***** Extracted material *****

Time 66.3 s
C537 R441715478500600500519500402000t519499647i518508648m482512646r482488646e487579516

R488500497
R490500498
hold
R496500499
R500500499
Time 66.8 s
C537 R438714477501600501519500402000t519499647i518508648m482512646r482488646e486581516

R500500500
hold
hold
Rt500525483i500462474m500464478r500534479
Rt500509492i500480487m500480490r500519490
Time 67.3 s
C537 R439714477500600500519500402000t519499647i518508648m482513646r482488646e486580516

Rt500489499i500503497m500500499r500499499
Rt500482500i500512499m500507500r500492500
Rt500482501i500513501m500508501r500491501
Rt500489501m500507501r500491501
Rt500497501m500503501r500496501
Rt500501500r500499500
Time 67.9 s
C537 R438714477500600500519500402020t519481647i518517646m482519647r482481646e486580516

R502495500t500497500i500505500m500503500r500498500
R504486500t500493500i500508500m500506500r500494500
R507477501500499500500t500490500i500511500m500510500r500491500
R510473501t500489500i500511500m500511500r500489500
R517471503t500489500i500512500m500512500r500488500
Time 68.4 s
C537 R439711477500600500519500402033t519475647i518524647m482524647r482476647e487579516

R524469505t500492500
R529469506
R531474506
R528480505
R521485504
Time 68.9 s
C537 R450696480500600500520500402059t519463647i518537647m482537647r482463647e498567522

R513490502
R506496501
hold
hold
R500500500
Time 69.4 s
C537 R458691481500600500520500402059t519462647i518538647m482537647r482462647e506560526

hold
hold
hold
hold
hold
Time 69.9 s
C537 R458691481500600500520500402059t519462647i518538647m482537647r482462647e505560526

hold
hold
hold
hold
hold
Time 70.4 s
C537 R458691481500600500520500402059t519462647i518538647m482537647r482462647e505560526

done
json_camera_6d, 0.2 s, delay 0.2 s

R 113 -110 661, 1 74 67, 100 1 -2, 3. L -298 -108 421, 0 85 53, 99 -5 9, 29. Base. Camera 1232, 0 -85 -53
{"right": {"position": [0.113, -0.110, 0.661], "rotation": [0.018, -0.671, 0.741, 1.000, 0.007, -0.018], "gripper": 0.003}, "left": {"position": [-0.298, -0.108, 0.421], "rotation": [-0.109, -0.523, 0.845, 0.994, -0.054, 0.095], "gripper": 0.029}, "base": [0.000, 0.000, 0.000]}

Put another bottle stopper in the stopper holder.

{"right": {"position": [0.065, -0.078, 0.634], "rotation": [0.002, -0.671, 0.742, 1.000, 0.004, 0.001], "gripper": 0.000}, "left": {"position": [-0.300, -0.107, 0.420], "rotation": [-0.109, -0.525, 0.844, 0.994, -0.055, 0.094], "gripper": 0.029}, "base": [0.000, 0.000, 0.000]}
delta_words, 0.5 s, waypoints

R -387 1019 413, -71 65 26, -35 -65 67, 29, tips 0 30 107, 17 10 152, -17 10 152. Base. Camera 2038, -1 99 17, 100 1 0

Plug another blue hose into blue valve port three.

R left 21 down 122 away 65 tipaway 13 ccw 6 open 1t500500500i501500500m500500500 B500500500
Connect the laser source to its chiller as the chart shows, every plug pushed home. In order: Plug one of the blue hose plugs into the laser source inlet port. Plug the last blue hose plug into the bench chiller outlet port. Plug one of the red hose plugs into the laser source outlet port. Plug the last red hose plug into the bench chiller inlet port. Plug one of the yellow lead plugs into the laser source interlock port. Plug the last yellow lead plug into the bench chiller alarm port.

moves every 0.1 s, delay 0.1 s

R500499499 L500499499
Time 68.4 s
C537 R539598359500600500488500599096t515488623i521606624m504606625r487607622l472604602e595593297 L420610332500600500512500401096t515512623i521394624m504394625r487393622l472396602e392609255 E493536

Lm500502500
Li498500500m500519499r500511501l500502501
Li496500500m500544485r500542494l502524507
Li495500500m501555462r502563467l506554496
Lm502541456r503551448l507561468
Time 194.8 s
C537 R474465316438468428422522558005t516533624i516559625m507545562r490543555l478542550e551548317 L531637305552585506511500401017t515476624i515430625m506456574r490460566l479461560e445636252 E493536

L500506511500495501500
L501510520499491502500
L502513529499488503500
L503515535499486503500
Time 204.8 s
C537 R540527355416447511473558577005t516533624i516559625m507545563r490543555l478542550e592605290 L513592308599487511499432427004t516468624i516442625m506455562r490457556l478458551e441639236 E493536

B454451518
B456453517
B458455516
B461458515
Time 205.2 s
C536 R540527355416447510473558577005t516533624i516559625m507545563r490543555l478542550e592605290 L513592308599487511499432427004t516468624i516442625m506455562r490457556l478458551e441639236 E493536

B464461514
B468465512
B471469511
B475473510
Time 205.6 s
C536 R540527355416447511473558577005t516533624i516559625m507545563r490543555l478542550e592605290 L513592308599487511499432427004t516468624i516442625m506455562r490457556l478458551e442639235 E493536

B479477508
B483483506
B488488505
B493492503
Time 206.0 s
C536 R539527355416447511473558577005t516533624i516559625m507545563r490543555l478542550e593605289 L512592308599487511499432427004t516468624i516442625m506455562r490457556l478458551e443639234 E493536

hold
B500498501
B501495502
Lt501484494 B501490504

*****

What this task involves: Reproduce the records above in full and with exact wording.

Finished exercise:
Time 66.3 s
C537 R441715478500600500519500402000t519499647i518508648m482512646r482488646e487579516

R488500497
R490500498
hold
R496500499
R500500499
Time 66.8 s
C537 R438714477501600501519500402000t519499647i518508648m482512646r482488646e486581516

R500500500
hold
hold
Rt500525483i500462474m500464478r500534479
Rt500509492i500480487m500480490r500519490
Time 67.3 s
C537 R439714477500600500519500402000t519499647i518508648m482513646r482488646e486580516

Rt500489499i500503497m500500499r500499499
Rt500482500i500512499m500507500r500492500
Rt500482501i500513501m500508501r500491501
Rt500489501m500507501r500491501
Rt500497501m500503501r500496501
Rt500501500r500499500
Time 67.9 s
C537 R438714477500600500519500402020t519481647i518517646m482519647r482481646e486580516

R502495500t500497500i500505500m500503500r500498500
R504486500t500493500i500508500m500506500r500494500
R507477501500499500500t500490500i500511500m500510500r500491500
R510473501t500489500i500511500m500511500r500489500
R517471503t500489500i500512500m500512500r500488500
Time 68.4 s
C537 R439711477500600500519500402033t519475647i518524647m482524647r482476647e487579516

R524469505t500492500
R529469506
R531474506
R528480505
R521485504
Time 68.9 s
C537 R450696480500600500520500402059t519463647i518537647m482537647r482463647e498567522

R513490502
R506496501
hold
hold
R500500500
Time 69.4 s
C537 R458691481500600500520500402059t519462647i518538647m482537647r482462647e506560526

hold
hold
hold
hold
hold
Time 69.9 s
C537 R458691481500600500520500402059t519462647i518538647m482537647r482462647e505560526

hold
hold
hold
hold
hold
Time 70.4 s
C537 R458691481500600500520500402059t519462647i518538647m482537647r482462647e505560526

done
json_camera_6d, 0.2 s, delay 0.2 s

R 113 -110 661, 1 74 67, 100 1 -2, 3. L -298 -108 421, 0 85 53, 99 -5 9, 29. Base. Camera 1232, 0 -85 -53
{"right": {"position": [0.113, -0.110, 0.661], "rotation": [0.018, -0.671, 0.741, 1.000, 0.007, -0.018], "gripper": 0.003}, "left": {"position": [-0.298, -0.108, 0.421], "rotation": [-0.109, -0.523, 0.845, 0.994, -0.054, 0.095], "gripper": 0.029}, "base": [0.000, 0.000, 0.000]}

Put another bottle stopper in the stopper holder.

{"right": {"position": [0.065, -0.078, 0.634], "rotation": [0.002, -0.671, 0.742, 1.000, 0.004, 0.001], "gripper": 0.000}, "left": {"position": [-0.300, -0.107, 0.420], "rotation": [-0.109, -0.525, 0.844, 0.994, -0.055, 0.094], "gripper": 0.029}, "base": [0.000, 0.000, 0.000]}
delta_words, 0.5 s, waypoints

R -387 1019 413, -71 65 26, -35 -65 67, 29, tips 0 30 107, 17 10 152, -17 10 152. Base. Camera 2038, -1 99 17, 100 1 0

Plug another blue hose into blue valve port three.

R left 21 down 122 away 65 tipaway 13 ccw 6 open 1t500500500i501500500m500500500 B500500500
Connect the laser source to its chiller as the chart shows, every plug pushed home. In order: Plug one of the blue hose plugs into the laser source inlet port. Plug the last blue hose plug into the bench chiller outlet port. Plug one of the red hose plugs into the laser source outlet port. Plug the last red hose plug into the bench chiller inlet port. Plug one of the yellow lead plugs into the laser source interlock port. Plug the last yellow lead plug into the bench chiller alarm port.

moves every 0.1 s, delay 0.1 s

R500499499 L500499499
Time 68.4 s
C537 R539598359500600500488500599096t515488623i521606624m504606625r487607622l472604602e595593297 L420610332500600500512500401096t515512623i521394624m504394625r487393622l472396602e392609255 E493536

Lm500502500
Li498500500m500519499r500511501l500502501
Li496500500m500544485r500542494l502524507
Li495500500m501555462r502563467l506554496
Lm502541456r503551448l507561468
Time 194.8 s
C537 R474465316438468428422522558005t516533624i516559625m507545562r490543555l478542550e551548317 L531637305552585506511500401017t515476624i515430625m506456574r490460566l479461560e445636252 E493536

L500506511500495501500
L501510520499491502500
L502513529499488503500
L503515535499486503500
Time 204.8 s
C537 R540527355416447511473558577005t516533624i516559625m507545563r490543555l478542550e592605290 L513592308599487511499432427004t516468624i516442625m506455562r490457556l478458551e441639236 E493536

B454451518
B456453517
B458455516
B461458515
Time 205.2 s
C536 R540527355416447510473558577005t516533624i516559625m507545563r490543555l478542550e592605290 L513592308599487511499432427004t516468624i516442625m506455562r490457556l478458551e441639236 E493536

B464461514
B468465512
B471469511
B475473510
Time 205.6 s
C536 R540527355416447511473558577005t516533624i516559625m507545563r490543555l478542550e592605290 L513592308599487511499432427004t516468624i516442625m506455562r490457556l478458551e442639235 E493536

B479477508
B483483506
B488488505
B493492503
Time 206.0 s
C536 R539527355416447511473558577005t516533624i516559625m507545563r490543555l478542550e593605289 L512592308599487511499432427004t516468624i516442625m506455562r490457556l478458551e443639234 E493536

hold
B500498501
B501495502
Lt501484494 B501490504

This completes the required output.